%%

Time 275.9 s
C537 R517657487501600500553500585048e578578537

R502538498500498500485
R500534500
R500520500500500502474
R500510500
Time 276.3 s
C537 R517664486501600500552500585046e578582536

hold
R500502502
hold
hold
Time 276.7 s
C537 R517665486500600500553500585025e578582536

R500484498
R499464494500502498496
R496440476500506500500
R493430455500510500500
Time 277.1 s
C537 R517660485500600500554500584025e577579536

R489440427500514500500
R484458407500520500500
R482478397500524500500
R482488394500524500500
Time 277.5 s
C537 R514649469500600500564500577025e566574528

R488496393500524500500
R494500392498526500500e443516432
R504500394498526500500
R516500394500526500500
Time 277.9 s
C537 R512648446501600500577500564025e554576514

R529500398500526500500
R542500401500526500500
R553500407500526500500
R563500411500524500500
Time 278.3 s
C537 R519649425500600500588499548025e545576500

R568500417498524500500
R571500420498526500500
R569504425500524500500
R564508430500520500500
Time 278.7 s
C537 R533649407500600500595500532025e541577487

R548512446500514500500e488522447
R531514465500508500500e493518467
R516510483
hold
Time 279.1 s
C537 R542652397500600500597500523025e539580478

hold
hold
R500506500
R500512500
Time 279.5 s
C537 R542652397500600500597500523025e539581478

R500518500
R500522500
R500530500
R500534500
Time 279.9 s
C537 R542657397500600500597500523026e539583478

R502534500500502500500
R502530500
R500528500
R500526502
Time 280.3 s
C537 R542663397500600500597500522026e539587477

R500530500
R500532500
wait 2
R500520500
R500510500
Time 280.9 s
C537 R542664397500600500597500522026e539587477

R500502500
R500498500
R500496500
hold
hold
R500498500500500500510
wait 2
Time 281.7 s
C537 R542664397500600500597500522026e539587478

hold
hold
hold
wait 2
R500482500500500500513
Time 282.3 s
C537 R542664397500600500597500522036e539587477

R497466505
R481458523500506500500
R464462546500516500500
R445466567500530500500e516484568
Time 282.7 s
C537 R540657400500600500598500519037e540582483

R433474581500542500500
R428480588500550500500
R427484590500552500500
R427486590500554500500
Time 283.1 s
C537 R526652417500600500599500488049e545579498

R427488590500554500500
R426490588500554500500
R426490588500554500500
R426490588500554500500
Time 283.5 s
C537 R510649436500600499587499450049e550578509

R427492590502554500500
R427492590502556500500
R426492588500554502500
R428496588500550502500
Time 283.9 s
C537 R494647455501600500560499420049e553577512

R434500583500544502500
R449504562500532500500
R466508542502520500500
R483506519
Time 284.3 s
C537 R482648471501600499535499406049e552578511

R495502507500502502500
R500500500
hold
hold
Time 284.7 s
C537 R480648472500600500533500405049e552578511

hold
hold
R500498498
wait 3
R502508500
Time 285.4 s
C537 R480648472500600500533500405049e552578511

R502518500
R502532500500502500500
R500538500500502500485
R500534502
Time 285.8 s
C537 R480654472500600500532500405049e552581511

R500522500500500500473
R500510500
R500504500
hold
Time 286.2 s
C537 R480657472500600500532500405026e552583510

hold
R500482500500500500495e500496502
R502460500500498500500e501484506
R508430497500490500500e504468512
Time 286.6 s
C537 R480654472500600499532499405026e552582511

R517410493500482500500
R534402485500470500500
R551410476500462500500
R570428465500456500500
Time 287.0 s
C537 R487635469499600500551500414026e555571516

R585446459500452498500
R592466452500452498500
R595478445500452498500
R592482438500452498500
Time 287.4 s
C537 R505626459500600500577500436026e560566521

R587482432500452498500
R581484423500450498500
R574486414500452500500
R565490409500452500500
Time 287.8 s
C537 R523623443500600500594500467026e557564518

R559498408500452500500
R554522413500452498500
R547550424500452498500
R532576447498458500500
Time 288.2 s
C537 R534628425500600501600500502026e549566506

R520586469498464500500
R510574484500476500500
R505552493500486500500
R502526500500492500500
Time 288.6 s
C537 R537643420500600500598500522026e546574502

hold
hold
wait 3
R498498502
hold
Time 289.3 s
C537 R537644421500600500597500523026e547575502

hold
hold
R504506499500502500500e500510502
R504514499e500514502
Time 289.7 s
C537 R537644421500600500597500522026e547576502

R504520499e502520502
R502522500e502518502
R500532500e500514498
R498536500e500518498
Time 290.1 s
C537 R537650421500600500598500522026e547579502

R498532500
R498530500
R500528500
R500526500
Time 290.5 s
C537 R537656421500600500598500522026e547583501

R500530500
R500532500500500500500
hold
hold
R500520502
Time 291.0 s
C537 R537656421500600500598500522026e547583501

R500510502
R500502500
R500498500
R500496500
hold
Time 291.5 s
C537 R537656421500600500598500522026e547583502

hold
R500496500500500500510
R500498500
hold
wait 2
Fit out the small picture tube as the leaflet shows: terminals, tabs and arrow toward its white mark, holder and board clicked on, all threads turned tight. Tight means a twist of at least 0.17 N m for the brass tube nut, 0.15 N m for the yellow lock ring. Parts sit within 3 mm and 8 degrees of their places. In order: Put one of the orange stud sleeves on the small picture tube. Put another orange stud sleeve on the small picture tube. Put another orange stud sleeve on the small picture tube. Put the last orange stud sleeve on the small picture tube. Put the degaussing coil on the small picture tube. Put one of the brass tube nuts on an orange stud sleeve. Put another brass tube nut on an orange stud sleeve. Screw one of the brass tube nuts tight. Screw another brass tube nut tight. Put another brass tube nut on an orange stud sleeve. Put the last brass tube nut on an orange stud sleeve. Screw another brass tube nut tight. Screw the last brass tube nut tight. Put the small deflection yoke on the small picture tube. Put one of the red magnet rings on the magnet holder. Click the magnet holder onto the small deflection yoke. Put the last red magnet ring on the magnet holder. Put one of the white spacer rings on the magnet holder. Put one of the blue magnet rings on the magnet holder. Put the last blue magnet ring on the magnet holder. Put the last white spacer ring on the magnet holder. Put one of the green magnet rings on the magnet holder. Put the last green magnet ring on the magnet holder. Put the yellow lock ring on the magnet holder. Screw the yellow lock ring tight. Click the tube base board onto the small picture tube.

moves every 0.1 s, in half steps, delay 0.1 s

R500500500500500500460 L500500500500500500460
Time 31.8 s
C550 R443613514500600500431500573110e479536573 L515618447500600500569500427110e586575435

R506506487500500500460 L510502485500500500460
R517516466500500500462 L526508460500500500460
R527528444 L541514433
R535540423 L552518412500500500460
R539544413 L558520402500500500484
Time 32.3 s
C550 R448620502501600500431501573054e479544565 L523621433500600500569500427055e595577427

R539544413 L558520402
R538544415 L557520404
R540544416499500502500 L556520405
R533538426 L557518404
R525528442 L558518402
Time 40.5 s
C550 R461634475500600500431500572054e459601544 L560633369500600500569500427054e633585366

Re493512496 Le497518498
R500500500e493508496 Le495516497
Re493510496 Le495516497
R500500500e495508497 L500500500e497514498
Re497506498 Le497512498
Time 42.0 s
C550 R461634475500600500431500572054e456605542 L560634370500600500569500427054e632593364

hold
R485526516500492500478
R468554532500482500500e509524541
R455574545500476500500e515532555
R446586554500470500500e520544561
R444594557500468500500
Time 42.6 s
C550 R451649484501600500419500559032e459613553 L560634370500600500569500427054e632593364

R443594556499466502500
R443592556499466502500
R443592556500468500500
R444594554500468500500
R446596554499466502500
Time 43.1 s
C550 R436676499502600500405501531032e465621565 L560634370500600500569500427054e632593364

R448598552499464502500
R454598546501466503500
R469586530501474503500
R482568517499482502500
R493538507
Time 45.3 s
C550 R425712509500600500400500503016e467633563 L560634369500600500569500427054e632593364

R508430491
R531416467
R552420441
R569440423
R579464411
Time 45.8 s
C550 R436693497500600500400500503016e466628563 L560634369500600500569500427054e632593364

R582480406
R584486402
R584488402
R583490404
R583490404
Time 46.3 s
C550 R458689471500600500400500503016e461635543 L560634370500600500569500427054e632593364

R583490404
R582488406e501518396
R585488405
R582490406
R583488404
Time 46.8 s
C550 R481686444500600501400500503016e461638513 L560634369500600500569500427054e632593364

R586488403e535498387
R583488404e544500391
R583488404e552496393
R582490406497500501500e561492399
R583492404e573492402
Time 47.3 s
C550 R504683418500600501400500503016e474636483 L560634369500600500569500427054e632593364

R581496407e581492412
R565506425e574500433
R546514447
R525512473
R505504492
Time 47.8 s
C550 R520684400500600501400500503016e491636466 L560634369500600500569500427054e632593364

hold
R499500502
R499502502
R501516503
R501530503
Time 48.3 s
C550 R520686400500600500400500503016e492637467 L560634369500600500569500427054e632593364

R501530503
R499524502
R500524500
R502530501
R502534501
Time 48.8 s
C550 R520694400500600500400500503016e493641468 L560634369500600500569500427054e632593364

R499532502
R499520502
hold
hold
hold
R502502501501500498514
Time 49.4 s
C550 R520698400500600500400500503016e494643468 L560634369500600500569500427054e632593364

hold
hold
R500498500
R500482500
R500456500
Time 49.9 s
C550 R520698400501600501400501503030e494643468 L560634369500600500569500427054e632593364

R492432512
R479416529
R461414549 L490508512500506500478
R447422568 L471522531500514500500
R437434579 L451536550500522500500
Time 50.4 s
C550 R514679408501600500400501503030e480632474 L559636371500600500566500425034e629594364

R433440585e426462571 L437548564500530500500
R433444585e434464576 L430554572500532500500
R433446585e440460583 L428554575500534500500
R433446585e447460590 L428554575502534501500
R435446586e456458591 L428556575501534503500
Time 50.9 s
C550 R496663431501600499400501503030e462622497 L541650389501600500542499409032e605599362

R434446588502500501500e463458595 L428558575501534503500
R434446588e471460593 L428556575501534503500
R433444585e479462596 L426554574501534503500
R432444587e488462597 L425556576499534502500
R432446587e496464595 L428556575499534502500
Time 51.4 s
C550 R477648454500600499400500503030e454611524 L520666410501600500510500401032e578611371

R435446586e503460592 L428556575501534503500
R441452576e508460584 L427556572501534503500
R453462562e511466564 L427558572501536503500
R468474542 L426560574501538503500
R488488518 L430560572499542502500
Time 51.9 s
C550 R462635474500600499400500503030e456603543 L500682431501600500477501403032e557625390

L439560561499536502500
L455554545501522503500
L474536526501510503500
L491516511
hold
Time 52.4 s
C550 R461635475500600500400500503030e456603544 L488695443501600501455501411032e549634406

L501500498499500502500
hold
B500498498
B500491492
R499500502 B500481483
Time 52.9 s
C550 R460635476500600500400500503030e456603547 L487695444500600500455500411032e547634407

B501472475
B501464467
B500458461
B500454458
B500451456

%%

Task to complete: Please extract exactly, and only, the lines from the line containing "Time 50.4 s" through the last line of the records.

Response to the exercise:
Time 50.4 s
C550 R514679408501600500400501503030e480632474 L559636371500600500566500425034e629594364

R433440585e426462571 L437548564500530500500
R433444585e434464576 L430554572500532500500
R433446585e440460583 L428554575500534500500
R433446585e447460590 L428554575502534501500
R435446586e456458591 L428556575501534503500
Time 50.9 s
C550 R496663431501600499400501503030e462622497 L541650389501600500542499409032e605599362

R434446588502500501500e463458595 L428558575501534503500
R434446588e471460593 L428556575501534503500
R433444585e479462596 L426554574501534503500
R432444587e488462597 L425556576499534502500
R432446587e496464595 L428556575499534502500
Time 51.4 s
C550 R477648454500600499400500503030e454611524 L520666410501600500510500401032e578611371

R435446586e503460592 L428556575501534503500
R441452576e508460584 L427556572501534503500
R453462562e511466564 L427558572501536503500
R468474542 L426560574501538503500
R488488518 L430560572499542502500
Time 51.9 s
C550 R462635474500600499400500503030e456603543 L500682431501600500477501403032e557625390

L439560561499536502500
L455554545501522503500
L474536526501510503500
L491516511
hold
Time 52.4 s
C550 R461635475500600500400500503030e456603544 L488695443501600501455501411032e549634406

L501500498499500502500
hold
B500498498
B500491492
R499500502 B500481483
Time 52.9 s
C550 R460635476500600500400500503030e456603547 L487695444500600500455500411032e547634407

B501472475
B501464467
B500458461
B500454458
B500451456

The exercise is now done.